Landscapes That Don’t Lie

At the same time Julia Margaret Cameron was arranging her household into portraits and Munby was dressing up Cullwick, there was a movement in the United States towards viewing the unspoiled American West as idyllic and artists using it to construct a sense of nationalism. Many artists did much the same that Munby and Cameron did in carefully constructing their images to project an intended message or meaning. In the mid-19th Century, tension between expansion and industry, the city and the country, nationalism and land in the United States caused a boom in landscape portraiture that depicted the West as a lush, beautiful wilderness.

A particular photographer by the name of Carleton E. Watkins took a different vantage point on capturing images of the American West. He was a commercial photographer responisble for publicizing the Yosemite region to the rest of the country. What Watkins did differently is that he showed the place as it was. Unlike the Munbys and Camerons, he selected his best images but did not fabricate them. Painters and photographers with the same focus as Watkins (to capture the West in art) strove to make their works the most beautiful, glorious, and inspiring. Watkins showed a real place as what it really was.

His photograph “Yosemite Valley from ‘Best General View'” shows his vision of showing what is really there. Where many artists would remove the ugly bare tree from the breathtaking view, Watkins embraces it as the focus for the picture. He does not falsify his image and shows that while the land is undeniably beautiful, sometimes it is ugly too, and that’s just the way it is.
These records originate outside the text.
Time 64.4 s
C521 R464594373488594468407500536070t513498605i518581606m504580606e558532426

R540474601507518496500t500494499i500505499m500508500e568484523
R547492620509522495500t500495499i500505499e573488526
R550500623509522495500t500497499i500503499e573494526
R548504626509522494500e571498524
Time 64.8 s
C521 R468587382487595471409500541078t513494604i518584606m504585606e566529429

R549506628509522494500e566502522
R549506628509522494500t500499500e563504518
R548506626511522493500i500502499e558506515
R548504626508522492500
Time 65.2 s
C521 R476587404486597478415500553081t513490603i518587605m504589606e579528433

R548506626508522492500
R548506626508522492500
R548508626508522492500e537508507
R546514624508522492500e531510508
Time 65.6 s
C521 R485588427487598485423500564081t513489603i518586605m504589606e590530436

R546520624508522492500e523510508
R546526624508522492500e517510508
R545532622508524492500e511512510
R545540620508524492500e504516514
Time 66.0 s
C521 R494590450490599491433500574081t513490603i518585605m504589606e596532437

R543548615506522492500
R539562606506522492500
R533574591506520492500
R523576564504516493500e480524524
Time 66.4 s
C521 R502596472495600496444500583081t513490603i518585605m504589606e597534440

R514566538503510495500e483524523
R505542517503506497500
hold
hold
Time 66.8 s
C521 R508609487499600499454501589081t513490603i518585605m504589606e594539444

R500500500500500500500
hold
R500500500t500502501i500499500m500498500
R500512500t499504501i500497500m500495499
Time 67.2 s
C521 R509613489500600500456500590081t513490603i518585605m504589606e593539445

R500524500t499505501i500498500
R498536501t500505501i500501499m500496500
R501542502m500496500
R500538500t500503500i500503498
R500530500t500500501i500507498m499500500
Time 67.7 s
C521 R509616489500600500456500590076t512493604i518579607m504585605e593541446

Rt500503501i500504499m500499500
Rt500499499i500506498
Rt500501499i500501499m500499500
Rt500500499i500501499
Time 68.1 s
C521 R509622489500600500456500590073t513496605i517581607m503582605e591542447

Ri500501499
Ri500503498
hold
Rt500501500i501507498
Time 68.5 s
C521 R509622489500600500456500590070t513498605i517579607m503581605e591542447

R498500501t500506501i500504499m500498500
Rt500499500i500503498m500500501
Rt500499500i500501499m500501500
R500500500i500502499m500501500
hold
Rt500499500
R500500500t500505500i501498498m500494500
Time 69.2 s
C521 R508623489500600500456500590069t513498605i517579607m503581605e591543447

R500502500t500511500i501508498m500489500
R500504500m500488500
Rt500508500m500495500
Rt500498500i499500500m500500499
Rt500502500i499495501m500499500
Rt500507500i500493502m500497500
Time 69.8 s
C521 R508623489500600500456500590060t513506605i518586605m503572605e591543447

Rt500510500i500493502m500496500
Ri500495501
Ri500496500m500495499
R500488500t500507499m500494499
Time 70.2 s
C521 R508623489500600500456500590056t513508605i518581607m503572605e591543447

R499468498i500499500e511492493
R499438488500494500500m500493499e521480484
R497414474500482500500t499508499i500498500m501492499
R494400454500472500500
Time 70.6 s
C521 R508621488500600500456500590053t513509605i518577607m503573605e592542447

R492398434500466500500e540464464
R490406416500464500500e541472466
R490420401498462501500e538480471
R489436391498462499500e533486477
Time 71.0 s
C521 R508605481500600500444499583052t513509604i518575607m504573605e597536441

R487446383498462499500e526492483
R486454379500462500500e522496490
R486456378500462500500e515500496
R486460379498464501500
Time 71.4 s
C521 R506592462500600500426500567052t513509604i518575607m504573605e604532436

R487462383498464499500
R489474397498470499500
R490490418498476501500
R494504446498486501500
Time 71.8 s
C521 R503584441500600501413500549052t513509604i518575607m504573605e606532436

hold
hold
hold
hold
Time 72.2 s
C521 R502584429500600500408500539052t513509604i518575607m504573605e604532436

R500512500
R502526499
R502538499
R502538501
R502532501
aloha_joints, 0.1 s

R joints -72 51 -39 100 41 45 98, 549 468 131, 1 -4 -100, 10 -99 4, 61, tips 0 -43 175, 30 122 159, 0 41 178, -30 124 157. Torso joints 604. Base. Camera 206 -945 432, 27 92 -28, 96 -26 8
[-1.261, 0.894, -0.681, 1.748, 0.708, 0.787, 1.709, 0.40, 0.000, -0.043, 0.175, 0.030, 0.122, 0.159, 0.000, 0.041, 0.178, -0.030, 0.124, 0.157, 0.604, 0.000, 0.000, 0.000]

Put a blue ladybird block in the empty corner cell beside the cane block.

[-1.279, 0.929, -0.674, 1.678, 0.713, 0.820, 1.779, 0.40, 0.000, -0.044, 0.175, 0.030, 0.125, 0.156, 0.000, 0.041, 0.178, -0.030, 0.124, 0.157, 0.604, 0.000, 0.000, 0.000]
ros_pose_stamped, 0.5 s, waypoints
For more photographs check out http://www.yosemite.ca.us/library/watkins/list.html


Responses

  1. While I think the connection you’re making from Cameron to landscape portraits of the American West is interesting, I think saying that Watkins “does not falsify his image and shows that while the land is undeniably beautiful, sometimes it is ugly too, and that’s just the way it is.” is problematic on a number of levels.

    Didn’t ALL the landscape photographers of the American West showed the land “as is” — as it is near impossible to alter a landscape the way JMC could alter her subjects? It’s a matter of composition and agenda, the way I see it; by choosing to focus on a tree which does NOT convey the image of the “land of plenty,” Watkins is being just as subversive as the other mainstream photographers who focused on the expansive sweep of untouched land (Muybridge, etc. comes to mind).

    But then there is the whole issue of public and private collections. While the majority of images sent back to the East for use as public proponents of Manifest Destiny DID focus on the “land of plenty,” there were just as many images taken by the same photographers which *didn’t* perpetuate the “land of plenty” message, and simply were not popularized, or publically consumed. So I would either call all or none of the images “falsified,” if you’re referring for their focus alone.

    Plus there is my own bias of always having found Watkins’ tree quite beautiful, with its thin elegance and adorable tufts of leaves, but that will end in discussions of how culturally bound the definition of “beautiful” is…

    So I guess I will end by saying what all could have been said in one sentence (eeek, sorry for the rant, I didn’t meant to get carried away!) — that Watkins certainly *does* “falsify his image” with the definition you use of it– just not with hair and fingerprints as JMC (or drawing clouds on negatives as Muybridge does), but just by so consciously choosing his composition the way he captures.